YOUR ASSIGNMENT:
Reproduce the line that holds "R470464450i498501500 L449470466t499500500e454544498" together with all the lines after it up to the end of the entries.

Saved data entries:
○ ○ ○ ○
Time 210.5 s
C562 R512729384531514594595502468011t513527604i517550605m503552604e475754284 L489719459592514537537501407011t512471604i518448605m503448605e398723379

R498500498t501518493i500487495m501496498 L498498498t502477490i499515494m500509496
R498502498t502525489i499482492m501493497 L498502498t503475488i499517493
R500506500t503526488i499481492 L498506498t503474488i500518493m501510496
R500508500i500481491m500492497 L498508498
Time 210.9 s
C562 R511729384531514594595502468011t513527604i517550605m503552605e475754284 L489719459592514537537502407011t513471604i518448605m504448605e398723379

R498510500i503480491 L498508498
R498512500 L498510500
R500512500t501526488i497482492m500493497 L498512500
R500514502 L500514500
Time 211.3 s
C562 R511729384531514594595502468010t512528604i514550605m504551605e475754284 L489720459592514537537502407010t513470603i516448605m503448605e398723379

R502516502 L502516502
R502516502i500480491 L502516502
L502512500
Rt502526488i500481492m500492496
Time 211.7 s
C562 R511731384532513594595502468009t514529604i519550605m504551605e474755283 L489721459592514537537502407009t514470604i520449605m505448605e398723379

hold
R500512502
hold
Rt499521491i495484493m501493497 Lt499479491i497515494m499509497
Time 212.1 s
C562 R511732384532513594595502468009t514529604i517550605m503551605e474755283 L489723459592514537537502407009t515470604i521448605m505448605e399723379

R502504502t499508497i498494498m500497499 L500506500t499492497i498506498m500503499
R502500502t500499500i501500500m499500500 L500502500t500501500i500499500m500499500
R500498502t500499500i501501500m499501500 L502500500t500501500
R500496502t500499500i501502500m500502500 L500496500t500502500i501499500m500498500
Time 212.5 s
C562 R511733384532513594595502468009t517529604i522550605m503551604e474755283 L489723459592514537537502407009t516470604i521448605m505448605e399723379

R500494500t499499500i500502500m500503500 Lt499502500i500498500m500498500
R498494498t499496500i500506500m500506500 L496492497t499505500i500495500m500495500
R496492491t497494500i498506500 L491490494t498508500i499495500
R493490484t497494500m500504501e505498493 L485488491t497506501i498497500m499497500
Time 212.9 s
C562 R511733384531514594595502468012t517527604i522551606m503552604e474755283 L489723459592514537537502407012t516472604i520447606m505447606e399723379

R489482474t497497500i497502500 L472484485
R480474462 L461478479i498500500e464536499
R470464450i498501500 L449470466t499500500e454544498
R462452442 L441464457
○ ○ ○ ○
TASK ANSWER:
R470464450i498501500 L449470466t499500500e454544498
R462452442 L441464457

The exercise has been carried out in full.